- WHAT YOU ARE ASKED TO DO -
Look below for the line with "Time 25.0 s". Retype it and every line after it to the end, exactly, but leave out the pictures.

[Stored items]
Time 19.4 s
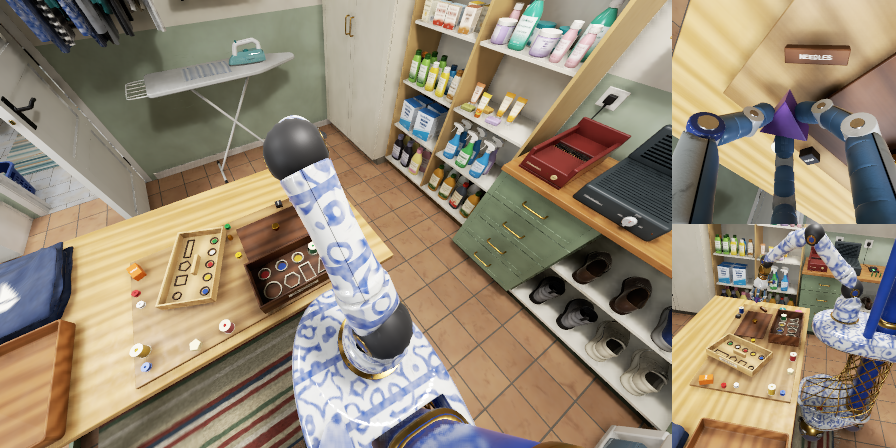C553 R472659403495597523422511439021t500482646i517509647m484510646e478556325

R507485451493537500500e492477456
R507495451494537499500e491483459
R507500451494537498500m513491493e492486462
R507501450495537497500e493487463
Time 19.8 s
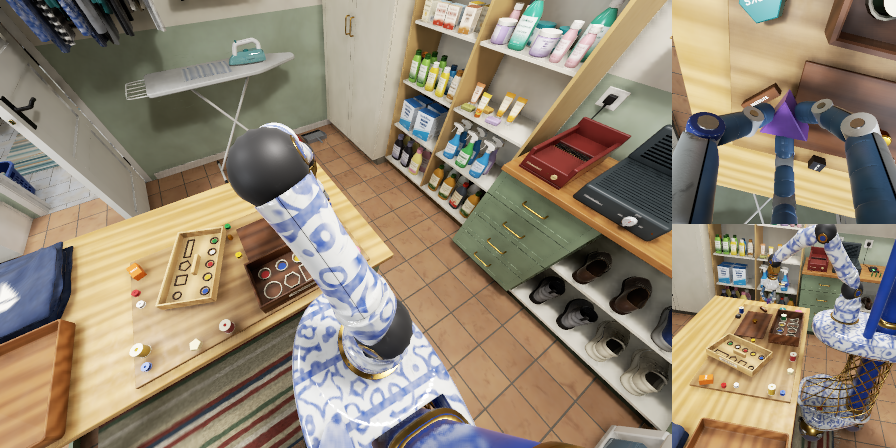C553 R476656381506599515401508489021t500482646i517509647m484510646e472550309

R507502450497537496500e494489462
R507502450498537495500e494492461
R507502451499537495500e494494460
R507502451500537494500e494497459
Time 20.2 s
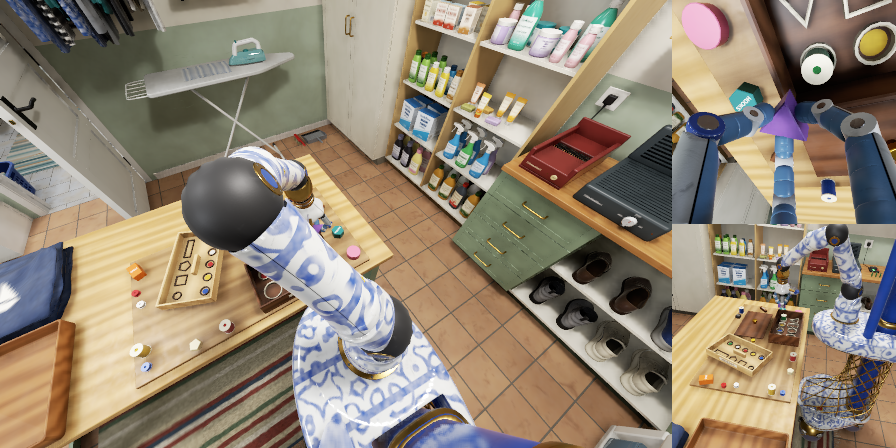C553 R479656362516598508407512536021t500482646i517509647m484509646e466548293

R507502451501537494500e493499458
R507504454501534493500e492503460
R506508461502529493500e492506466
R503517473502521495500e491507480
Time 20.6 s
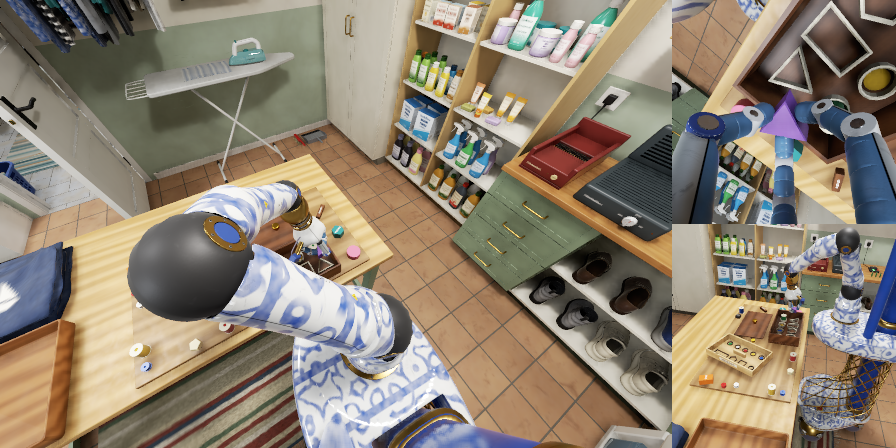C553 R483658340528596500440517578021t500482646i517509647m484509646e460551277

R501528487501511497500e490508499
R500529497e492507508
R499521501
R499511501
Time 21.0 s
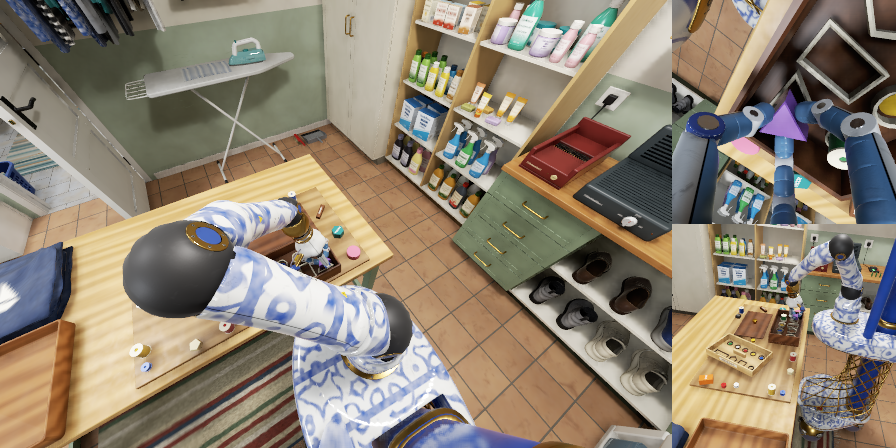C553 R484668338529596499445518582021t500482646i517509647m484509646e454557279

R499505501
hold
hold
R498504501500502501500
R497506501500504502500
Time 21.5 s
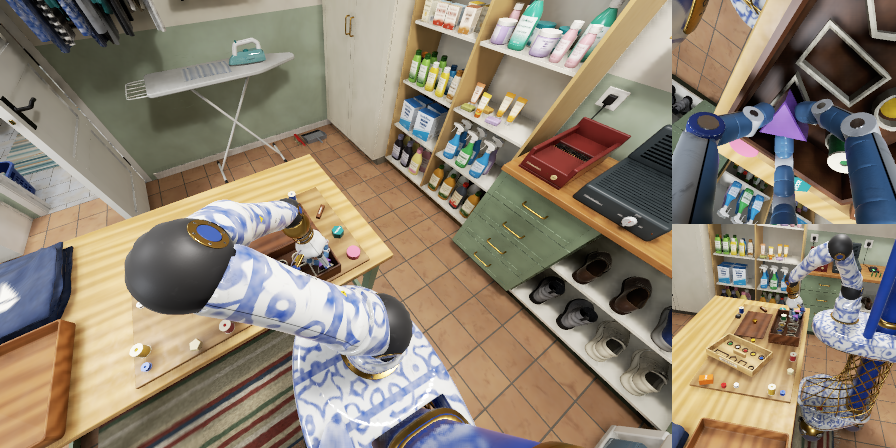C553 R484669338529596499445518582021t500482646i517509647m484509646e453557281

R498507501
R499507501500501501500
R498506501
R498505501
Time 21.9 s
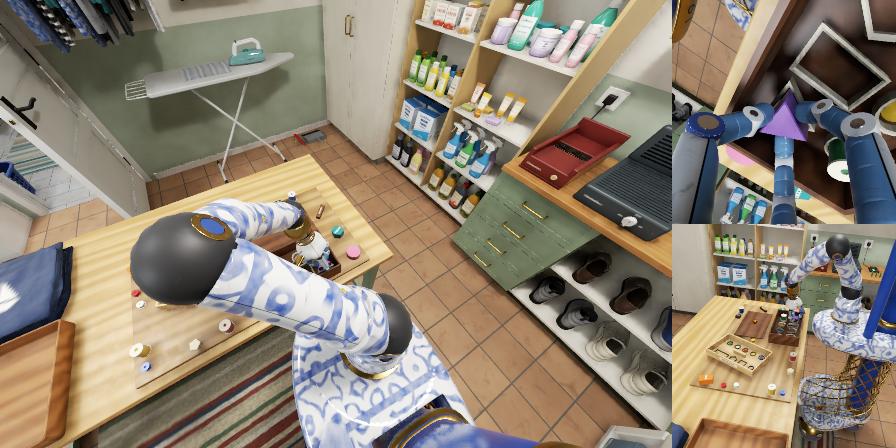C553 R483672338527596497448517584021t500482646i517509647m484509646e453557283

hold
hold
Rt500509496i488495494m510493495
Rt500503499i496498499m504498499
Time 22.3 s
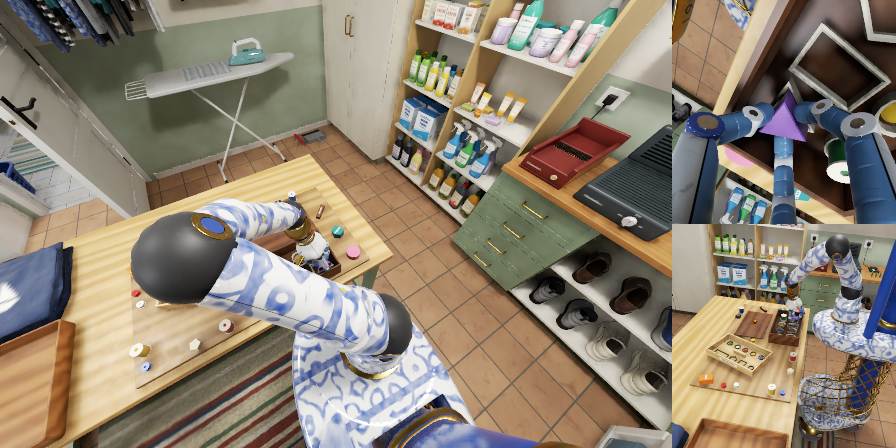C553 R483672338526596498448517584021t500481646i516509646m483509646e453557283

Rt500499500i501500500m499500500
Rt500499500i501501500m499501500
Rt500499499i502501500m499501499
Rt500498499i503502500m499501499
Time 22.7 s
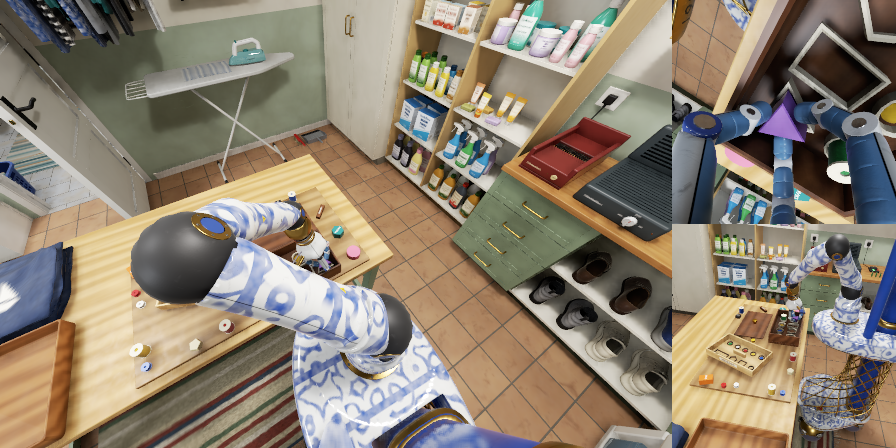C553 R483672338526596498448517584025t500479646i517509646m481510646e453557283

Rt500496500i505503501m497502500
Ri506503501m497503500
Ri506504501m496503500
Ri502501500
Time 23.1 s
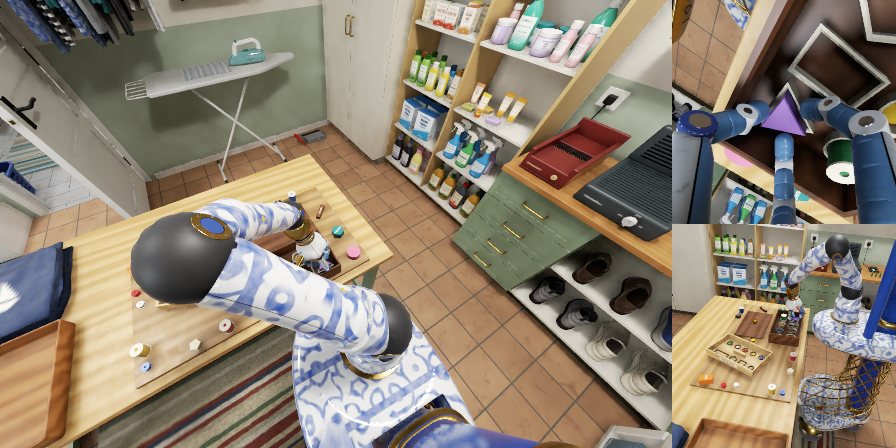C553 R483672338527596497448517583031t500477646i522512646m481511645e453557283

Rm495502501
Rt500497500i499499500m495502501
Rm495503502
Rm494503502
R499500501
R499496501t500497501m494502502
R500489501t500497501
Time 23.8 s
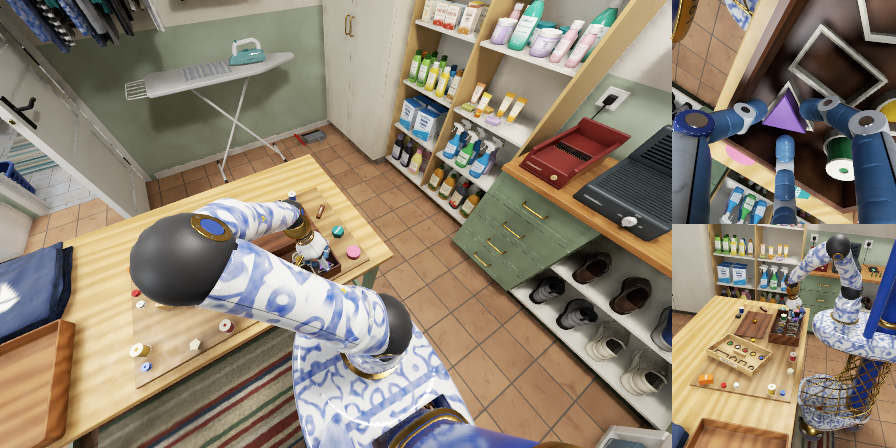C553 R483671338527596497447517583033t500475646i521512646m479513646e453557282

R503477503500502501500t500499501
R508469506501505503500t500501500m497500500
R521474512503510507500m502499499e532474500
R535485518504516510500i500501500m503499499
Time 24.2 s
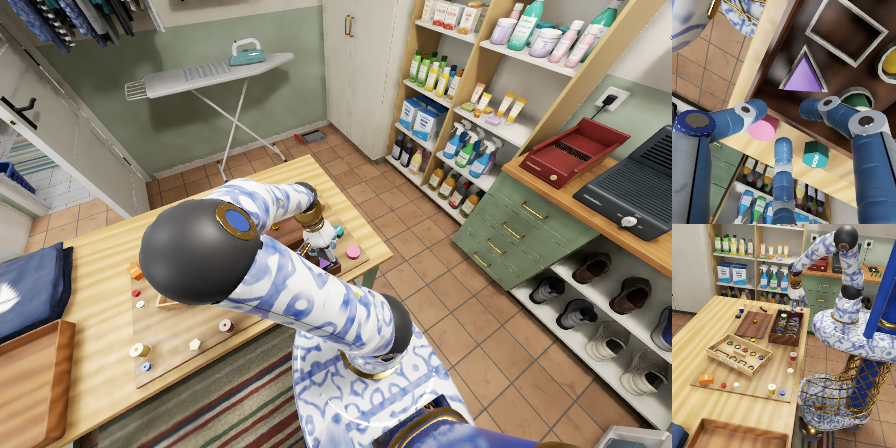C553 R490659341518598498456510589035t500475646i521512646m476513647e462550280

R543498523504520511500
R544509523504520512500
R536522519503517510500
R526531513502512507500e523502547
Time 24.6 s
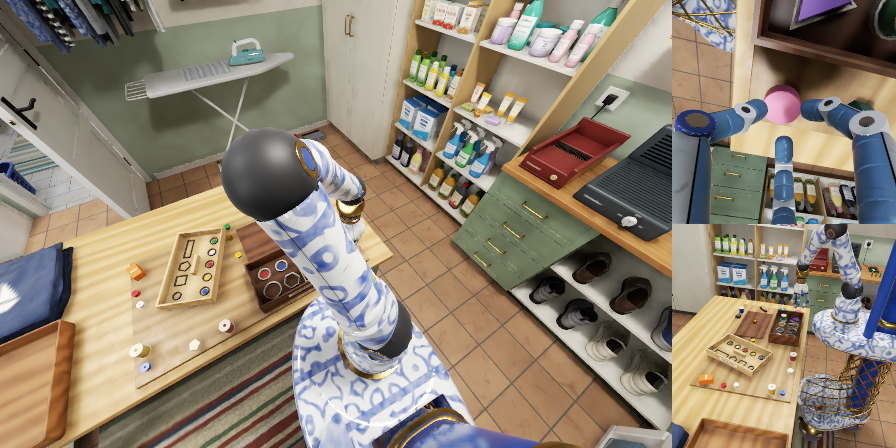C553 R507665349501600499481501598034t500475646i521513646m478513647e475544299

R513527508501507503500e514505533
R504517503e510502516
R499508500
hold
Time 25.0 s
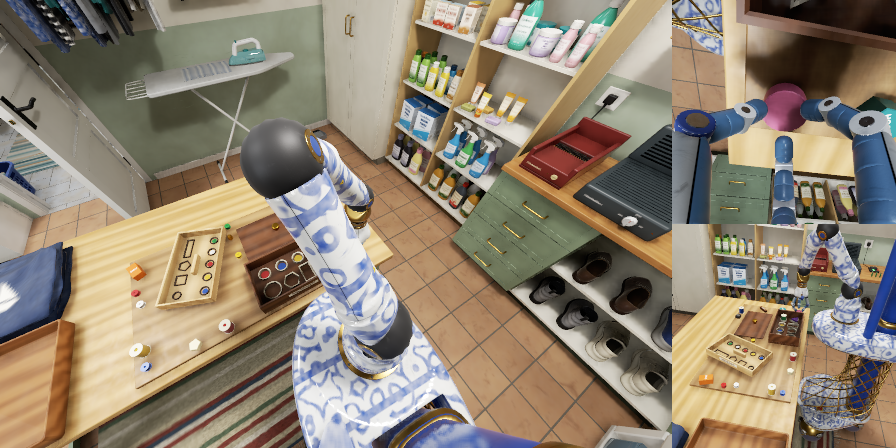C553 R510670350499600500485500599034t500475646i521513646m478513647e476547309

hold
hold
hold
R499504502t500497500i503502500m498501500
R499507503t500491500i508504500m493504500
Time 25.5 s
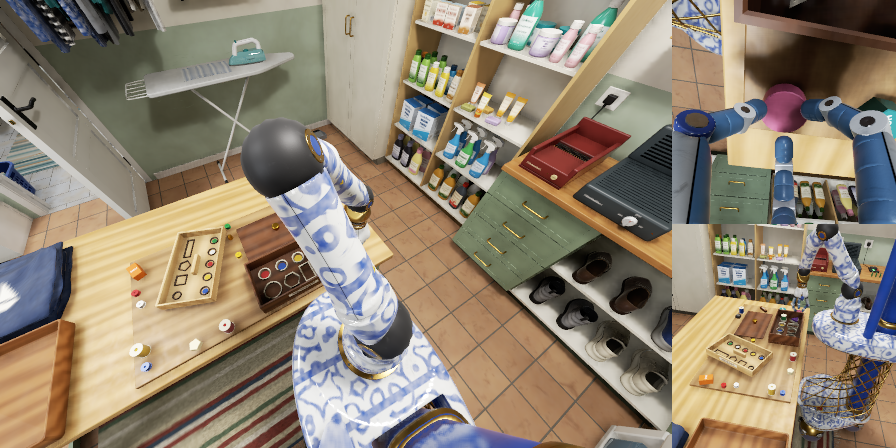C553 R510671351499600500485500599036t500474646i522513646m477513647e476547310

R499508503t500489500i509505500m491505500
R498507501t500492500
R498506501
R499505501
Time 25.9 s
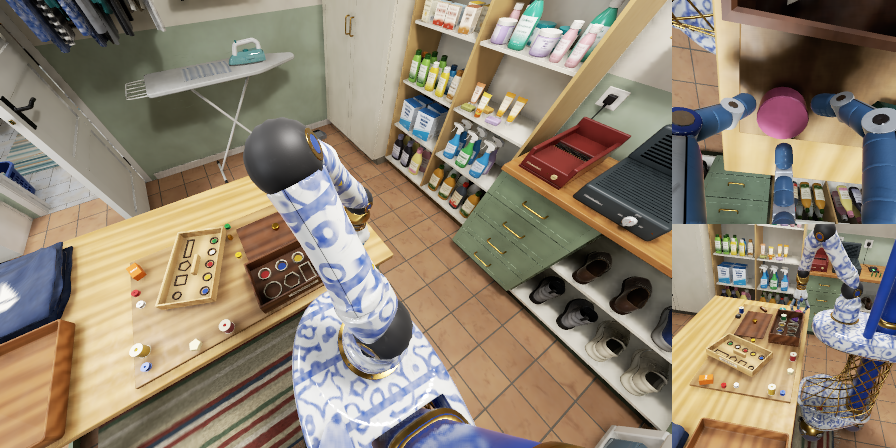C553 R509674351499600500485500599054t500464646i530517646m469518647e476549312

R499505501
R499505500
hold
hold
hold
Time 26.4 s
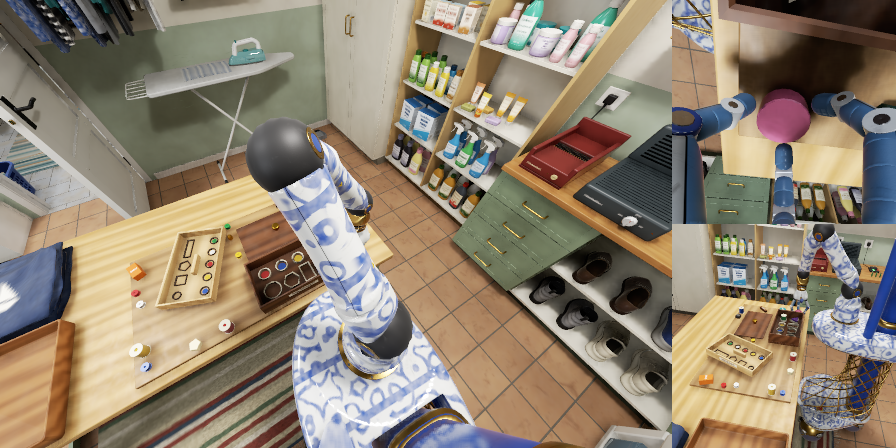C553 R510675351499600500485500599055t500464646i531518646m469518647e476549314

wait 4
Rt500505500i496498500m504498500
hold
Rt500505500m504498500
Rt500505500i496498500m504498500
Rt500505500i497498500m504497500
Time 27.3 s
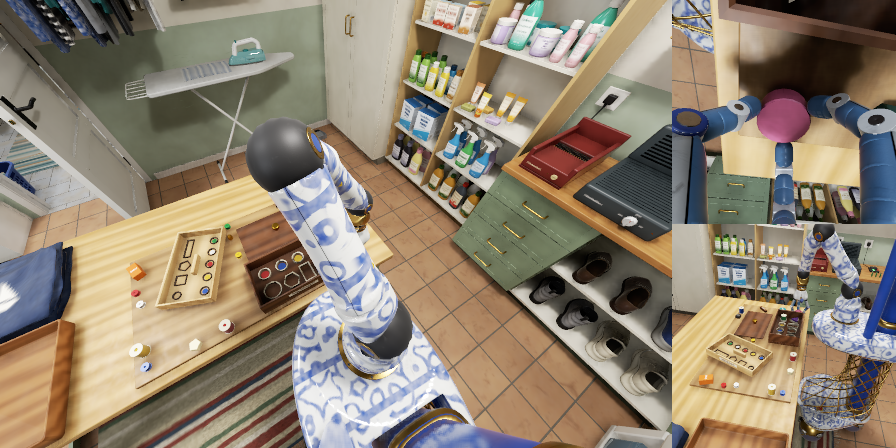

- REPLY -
Time 25.0 s
C553 R510670350499600500485500599034t500475646i521513646m478513647e476547309

hold
hold
hold
R499504502t500497500i503502500m498501500
R499507503t500491500i508504500m493504500
Time 25.5 s
C553 R510671351499600500485500599036t500474646i522513646m477513647e476547310

R499508503t500489500i509505500m491505500
R498507501t500492500
R498506501
R499505501
Time 25.9 s
C553 R509674351499600500485500599054t500464646i530517646m469518647e476549312

R499505501
R499505500
hold
hold
hold
Time 26.4 s
C553 R510675351499600500485500599055t500464646i531518646m469518647e476549314

wait 4
Rt500505500i496498500m504498500
hold
Rt500505500m504498500
Rt500505500i496498500m504498500
Rt500505500i497498500m504497500
Time 27.3 s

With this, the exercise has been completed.